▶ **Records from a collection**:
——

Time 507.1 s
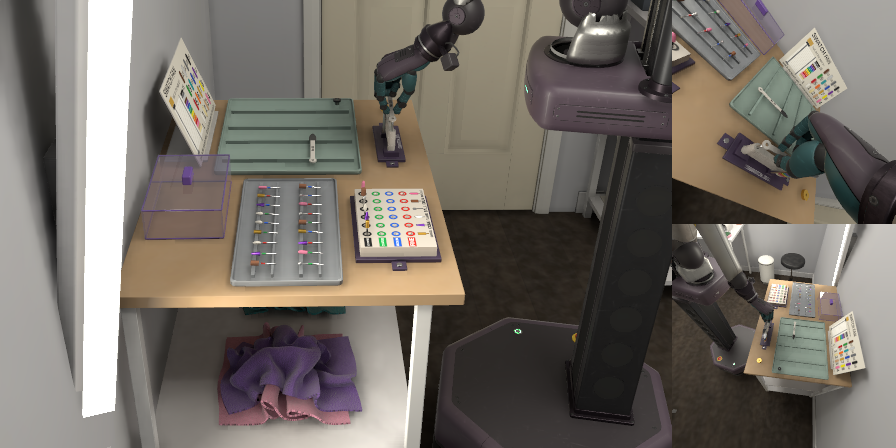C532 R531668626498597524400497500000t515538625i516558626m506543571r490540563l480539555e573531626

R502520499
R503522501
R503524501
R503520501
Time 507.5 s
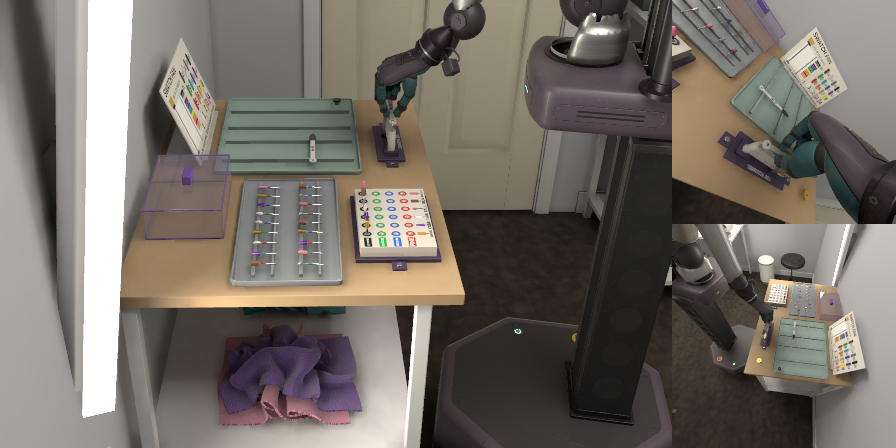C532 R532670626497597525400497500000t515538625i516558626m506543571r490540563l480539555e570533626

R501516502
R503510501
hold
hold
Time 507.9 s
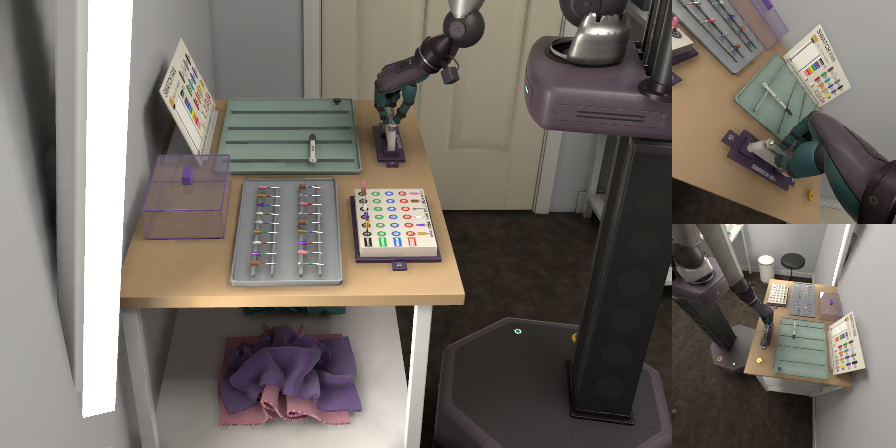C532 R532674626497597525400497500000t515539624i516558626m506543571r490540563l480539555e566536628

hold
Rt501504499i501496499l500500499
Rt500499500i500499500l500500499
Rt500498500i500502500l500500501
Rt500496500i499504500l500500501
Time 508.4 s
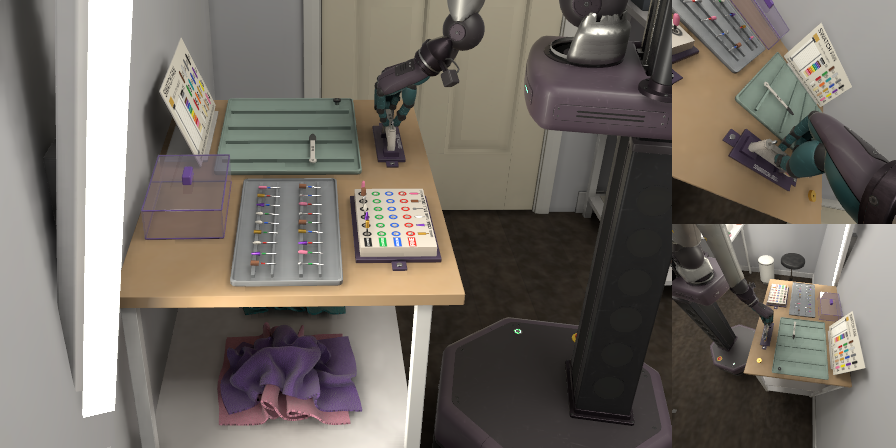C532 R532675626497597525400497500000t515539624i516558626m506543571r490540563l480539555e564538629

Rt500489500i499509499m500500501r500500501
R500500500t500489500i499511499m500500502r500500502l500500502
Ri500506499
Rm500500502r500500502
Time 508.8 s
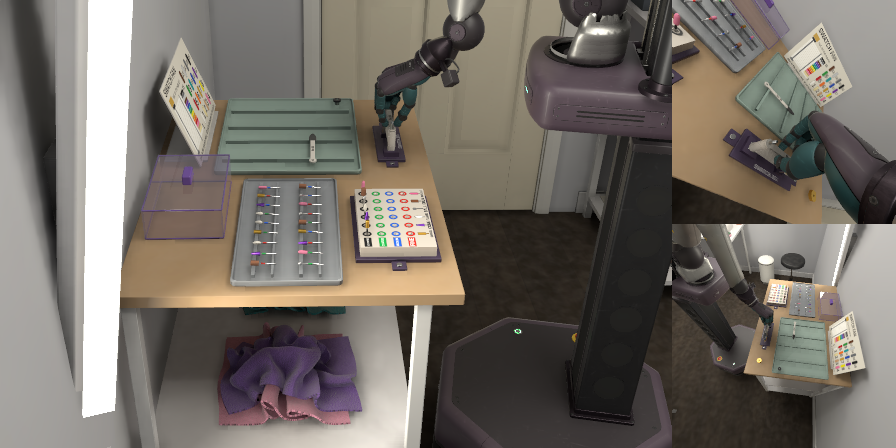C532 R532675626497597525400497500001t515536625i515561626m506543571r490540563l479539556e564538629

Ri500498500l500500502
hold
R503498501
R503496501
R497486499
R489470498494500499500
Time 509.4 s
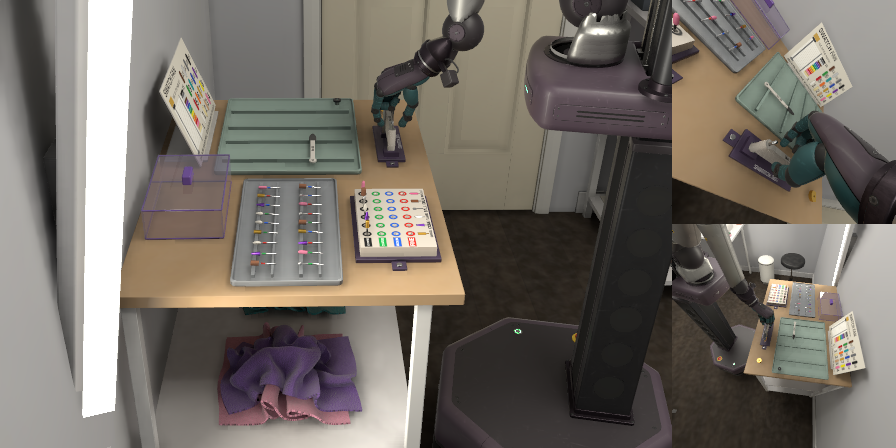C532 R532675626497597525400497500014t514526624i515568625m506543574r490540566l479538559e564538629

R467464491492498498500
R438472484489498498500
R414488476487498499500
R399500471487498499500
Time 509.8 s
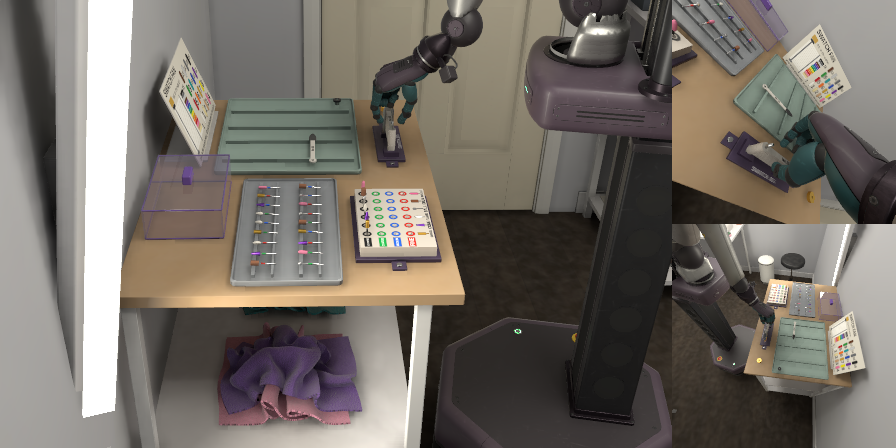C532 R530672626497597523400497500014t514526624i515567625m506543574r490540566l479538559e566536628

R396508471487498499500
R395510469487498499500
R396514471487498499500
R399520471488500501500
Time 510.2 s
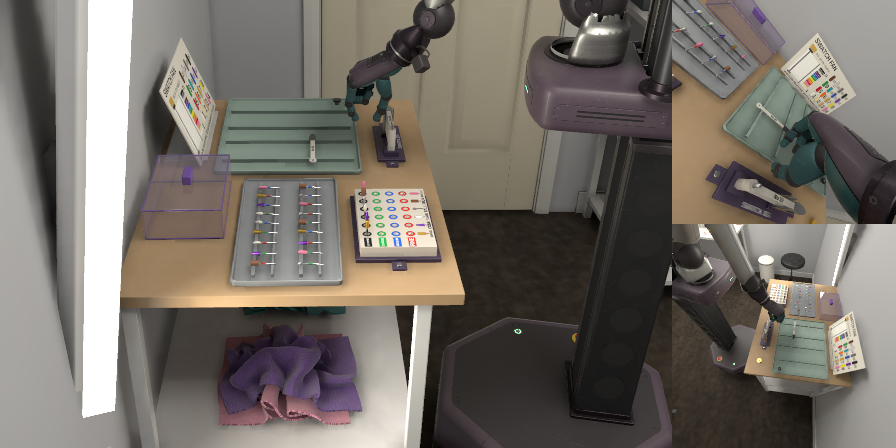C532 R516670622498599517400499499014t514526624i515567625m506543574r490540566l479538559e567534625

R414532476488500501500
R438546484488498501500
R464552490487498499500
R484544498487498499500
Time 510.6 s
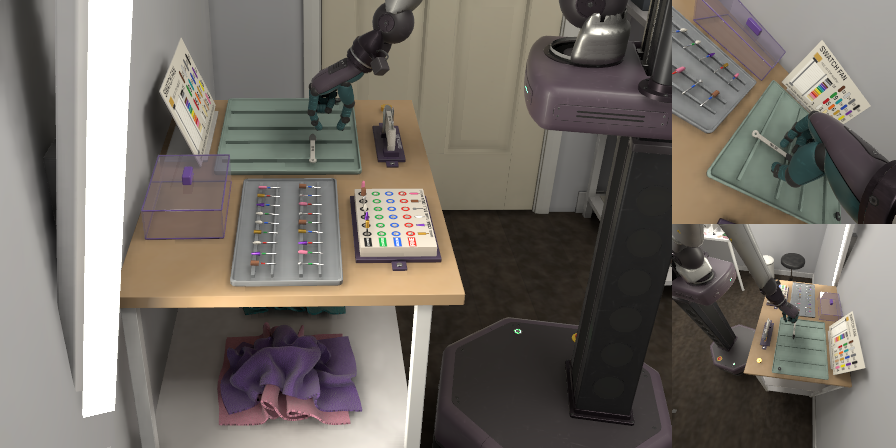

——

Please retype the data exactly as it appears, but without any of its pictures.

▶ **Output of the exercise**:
Time 507.1 s
C532 R531668626498597524400497500000t515538625i516558626m506543571r490540563l480539555e573531626

R502520499
R503522501
R503524501
R503520501
Time 507.5 s
C532 R532670626497597525400497500000t515538625i516558626m506543571r490540563l480539555e570533626

R501516502
R503510501
hold
hold
Time 507.9 s
C532 R532674626497597525400497500000t515539624i516558626m506543571r490540563l480539555e566536628

hold
Rt501504499i501496499l500500499
Rt500499500i500499500l500500499
Rt500498500i500502500l500500501
Rt500496500i499504500l500500501
Time 508.4 s
C532 R532675626497597525400497500000t515539624i516558626m506543571r490540563l480539555e564538629

Rt500489500i499509499m500500501r500500501
R500500500t500489500i499511499m500500502r500500502l500500502
Ri500506499
Rm500500502r500500502
Time 508.8 s
C532 R532675626497597525400497500001t515536625i515561626m506543571r490540563l479539556e564538629

Ri500498500l500500502
hold
R503498501
R503496501
R497486499
R489470498494500499500
Time 509.4 s
C532 R532675626497597525400497500014t514526624i515568625m506543574r490540566l479538559e564538629

R467464491492498498500
R438472484489498498500
R414488476487498499500
R399500471487498499500
Time 509.8 s
C532 R530672626497597523400497500014t514526624i515567625m506543574r490540566l479538559e566536628

R396508471487498499500
R395510469487498499500
R396514471487498499500
R399520471488500501500
Time 510.2 s
C532 R516670622498599517400499499014t514526624i515567625m506543574r490540566l479538559e567534625

R414532476488500501500
R438546484488498501500
R464552490487498499500
R484544498487498499500
Time 510.6 s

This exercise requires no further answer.